Andy, who came out of Strangeways Prison last year, told me: “You make sure you are plugged when you go and commit a crime, in case you go straight back in. So you go with Spice up your arse for a burglary. You deliberately get yourself arrested or break your license so you can go back in jail and sell Spice. As we speak, there are people in police cells around the country with drugs up their arses, waiting to come back inside.”
The prison study, led by senior criminology lecturer Robert Ralphs, singled out the abject failure of security measures in stemming the drug trade in prisons and, as with the Volteface report, calls for an end to mandatory drug testing.
“The widespread availability of synthetic cannabinoids in this environment has created a dangerous recipe for prisoner well-being, the safety of prisoners and prison staff, and the prison regime,” says the report. “We can only conclude, then, that the policy of testing prisoners for drug use, designed to reduce harms and improve prisoner wellbeing, has patently failed.
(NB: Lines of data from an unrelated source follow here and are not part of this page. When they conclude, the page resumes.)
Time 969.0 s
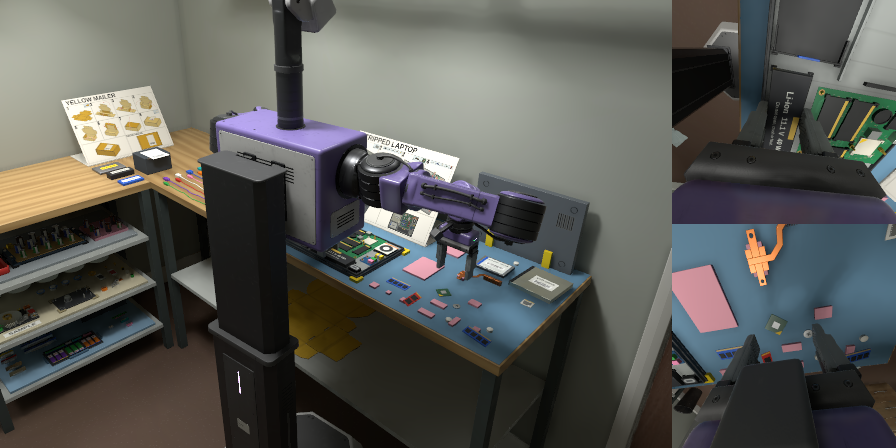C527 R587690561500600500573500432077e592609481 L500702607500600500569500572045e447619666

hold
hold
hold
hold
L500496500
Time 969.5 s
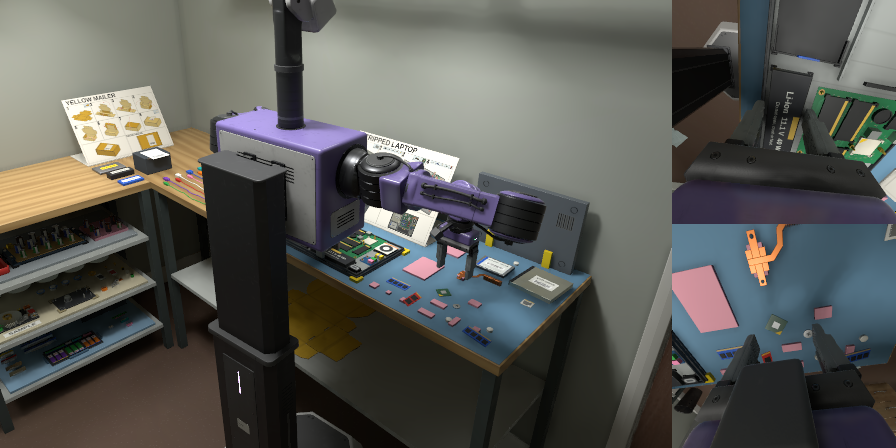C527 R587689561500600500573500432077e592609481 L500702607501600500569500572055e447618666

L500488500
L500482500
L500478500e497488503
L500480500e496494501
An alternative solution, and one within our grasp, is the removal of MDTs among those in custody at a minimum, for cannabis detection.”
Prisons are a microcosm of mainstream society, and as such you will never stop people who want to take drugs from taking them. Locked in a cell for 23 hours a day with little meaningful activity, it’s no wonder prisoners have relied on narcotics as a way of making their sentence seem shorter.
As one drug using prisoner told drug market researcher Charlotte Tompkins: “In jail it’s the same, same routine 24/7. Yes, alright, it’s a different day, but it’s the same. You need a head change. Prison is depressing. So you use drugs to – even though it is momentarily – escape where you are.”